Он всегда был одинок, но всегда улыбался, а его руки согревали своим теплом вместо материнских. Он не был вдовцом, но мать стала баловаться алкоголем и наркотиками, когда появилась я, и с моих четырех лет я ее не видела. Уже тогда они с папой сильно поссорились, и теперь я совсем не помнила, как она выглядела. Не помню не только ее внешности, даже голоса…
– Мне уже надо идти, пап… – я увидела время на часах и вскочила, боясь опоздать. Даже боль в животе была не так страшна, как выговор в школе.
– Ты уже успела собраться?
– Конечно. Я же вчера до ночи сидела за уроками – мне грех забыть что-то после этого.
Он добро улыбнулся, выпрямил спину. Я же к нему подошла и чмокнула его в небритую щеку. Отпуская меня, он выглядел не столько грустным, сколько испуганным. Наверное, он догадался о том, что происходило со мной в школе…
– Аккуратнее через дорогу, хорошо? – пробубнил он, а я посмеялась и кивнула.
– Хорошо.
Когда я вышла, он еще долго стоял у окна и провожал меня взглядом. Его потерявшие юность изумрудные глаза грустно глядели на то, как весело я шагала до угла дома, и с поворотом отец пропадал из поля зрения. Тут и кончалась безопасная зона. После поворота у угла шла темная улочка, где ходило всего около трех человек, не включая сейчас идущую меня с сумкой в руках. Мгновенно внутри меня появилась какая-то паника, нелепые трагичные сцены представлялись в голове. Одно счастье было, что меня не тошнило из-за этих спазмов в этот раз. В школе меня уже прозвали «дракошкой» из-за того, что на уроках приходилось выворачивать все наружу при малейшем стрессе, словно дракон выходит из берлоги и начинает изрыгать пламя откуда-то изнутри.
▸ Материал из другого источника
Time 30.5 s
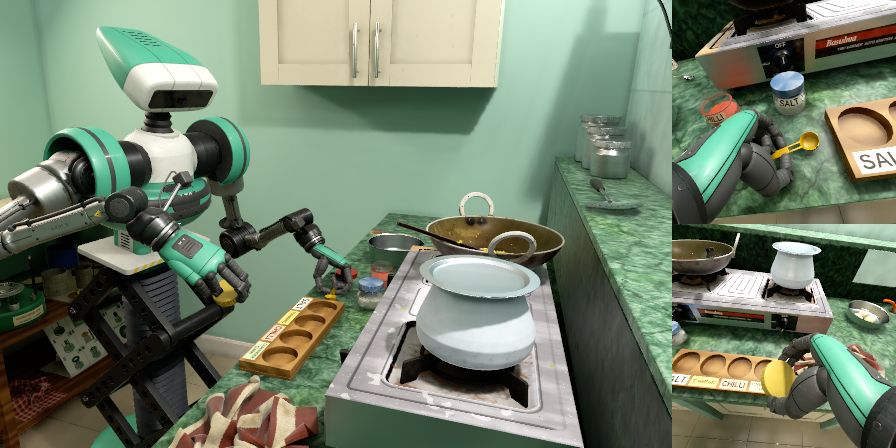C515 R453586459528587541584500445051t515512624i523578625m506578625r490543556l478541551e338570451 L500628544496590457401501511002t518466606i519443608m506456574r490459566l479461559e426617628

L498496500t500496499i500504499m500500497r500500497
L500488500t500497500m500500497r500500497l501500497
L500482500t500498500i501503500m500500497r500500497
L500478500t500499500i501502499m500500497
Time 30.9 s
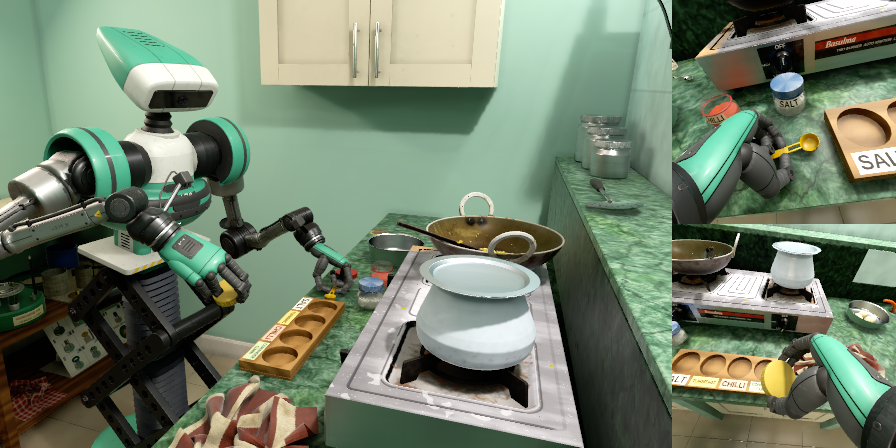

Я быстро шла, лишь косо поглядывая на мимо проходящих людей, оттого часто врезаясь в других. Часто женщины на длинный каблуках или мужчины в офисных костюмах врезались в меня и затем из них сыпалась брань, а мой страх усиливался еще больше.
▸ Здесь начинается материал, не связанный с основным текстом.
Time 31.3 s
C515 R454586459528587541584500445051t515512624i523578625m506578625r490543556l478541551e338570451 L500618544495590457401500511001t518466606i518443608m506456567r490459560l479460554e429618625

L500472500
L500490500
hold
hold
Длинные ноги заплетались, я спотыкалась. Каждый раз, глядя на себя в витрины магазинов, я стыдилась себя перед собственным отражением. Раздражало, какими тощими были ноги, словно спички, и какими броскими из-за этого казались ботинки, купленные папой на Новый Год. Раздражало, как в глаза лезли вьющиеся светлые волосы, передавшиеся по наследству мне от мамы. Раздражало, что никуда не могла деться привычка кусать губы. Раздражало то, что все раздражало.